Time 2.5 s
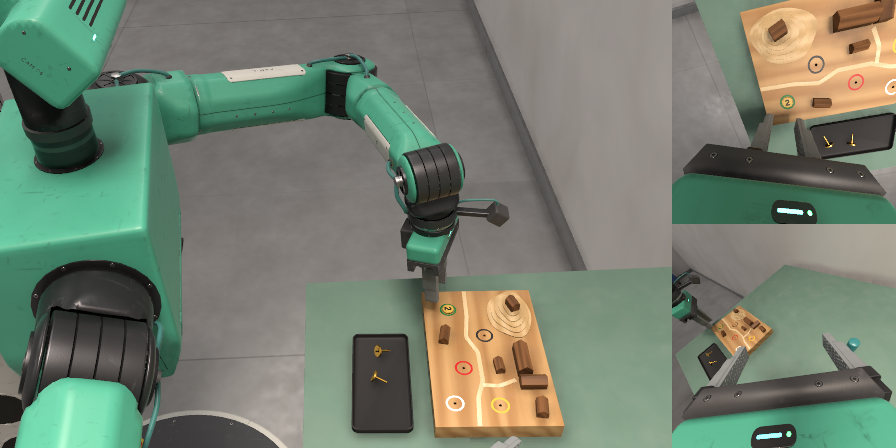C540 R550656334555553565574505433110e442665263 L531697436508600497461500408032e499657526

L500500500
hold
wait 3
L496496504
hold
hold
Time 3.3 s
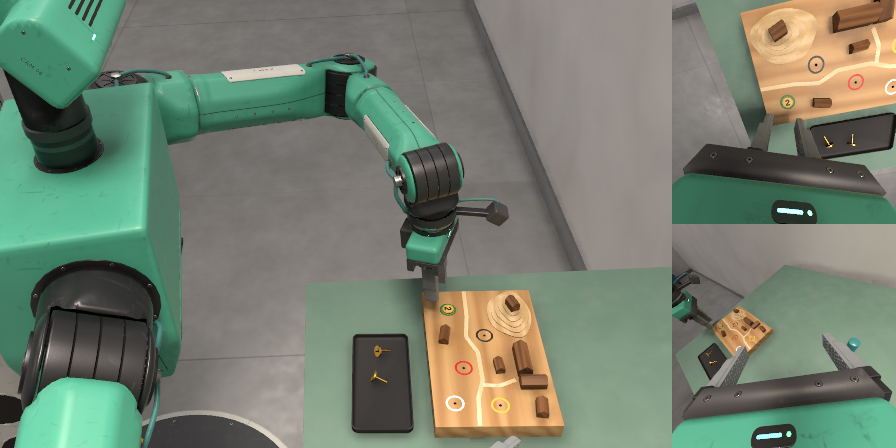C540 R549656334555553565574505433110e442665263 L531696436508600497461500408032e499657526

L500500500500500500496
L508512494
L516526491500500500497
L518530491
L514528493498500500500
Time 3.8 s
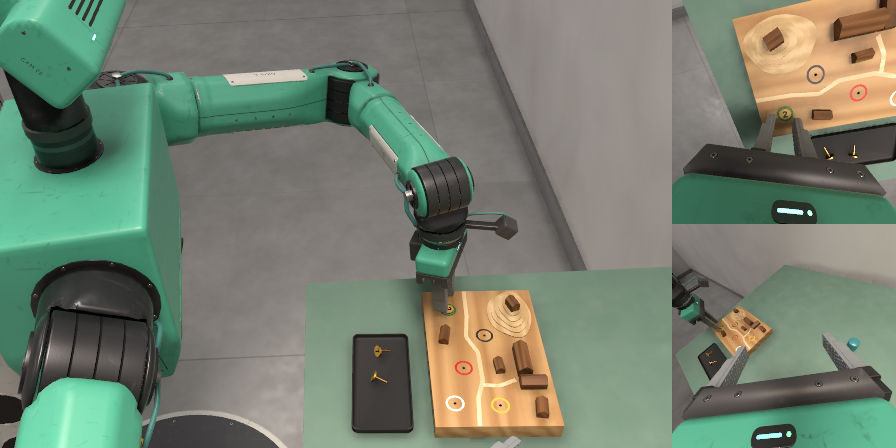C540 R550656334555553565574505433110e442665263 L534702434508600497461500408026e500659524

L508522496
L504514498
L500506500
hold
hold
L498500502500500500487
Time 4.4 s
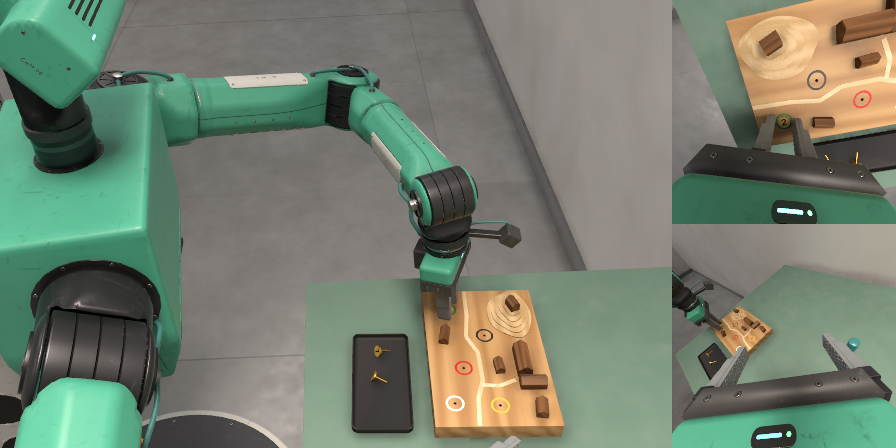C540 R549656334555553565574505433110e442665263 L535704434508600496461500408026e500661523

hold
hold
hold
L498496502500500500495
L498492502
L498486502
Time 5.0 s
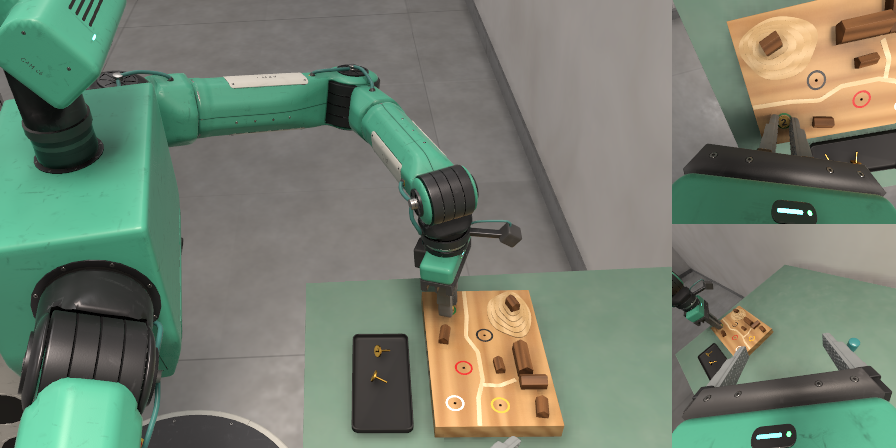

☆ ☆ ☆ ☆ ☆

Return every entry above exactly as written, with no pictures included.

Time 2.5 s
C540 R550656334555553565574505433110e442665263 L531697436508600497461500408032e499657526

L500500500
hold
wait 3
L496496504
hold
hold
Time 3.3 s
C540 R549656334555553565574505433110e442665263 L531696436508600497461500408032e499657526

L500500500500500500496
L508512494
L516526491500500500497
L518530491
L514528493498500500500
Time 3.8 s
C540 R550656334555553565574505433110e442665263 L534702434508600497461500408026e500659524

L508522496
L504514498
L500506500
hold
hold
L498500502500500500487
Time 4.4 s
C540 R549656334555553565574505433110e442665263 L535704434508600496461500408026e500661523

hold
hold
hold
L498496502500500500495
L498492502
L498486502
Time 5.0 s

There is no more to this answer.